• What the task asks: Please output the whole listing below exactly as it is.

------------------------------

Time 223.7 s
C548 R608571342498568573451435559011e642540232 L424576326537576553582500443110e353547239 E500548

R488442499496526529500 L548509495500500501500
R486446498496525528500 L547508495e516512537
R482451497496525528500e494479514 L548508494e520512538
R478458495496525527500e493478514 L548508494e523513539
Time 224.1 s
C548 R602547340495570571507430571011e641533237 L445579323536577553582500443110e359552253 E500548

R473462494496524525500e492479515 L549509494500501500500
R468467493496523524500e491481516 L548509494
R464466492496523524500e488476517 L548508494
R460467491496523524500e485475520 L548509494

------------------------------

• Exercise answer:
Time 223.7 s
C548 R608571342498568573451435559011e642540232 L424576326537576553582500443110e353547239 E500548

R488442499496526529500 L548509495500500501500
R486446498496525528500 L547508495e516512537
R482451497496525528500e494479514 L548508494e520512538
R478458495496525527500e493478514 L548508494e523513539
Time 224.1 s
C548 R602547340495570571507430571011e641533237 L445579323536577553582500443110e359552253 E500548

R473462494496524525500e492479515 L549509494500501500500
R468467493496523524500e491481516 L548509494
R464466492496523524500e488476517 L548508494
R460467491496523524500e485475520 L548509494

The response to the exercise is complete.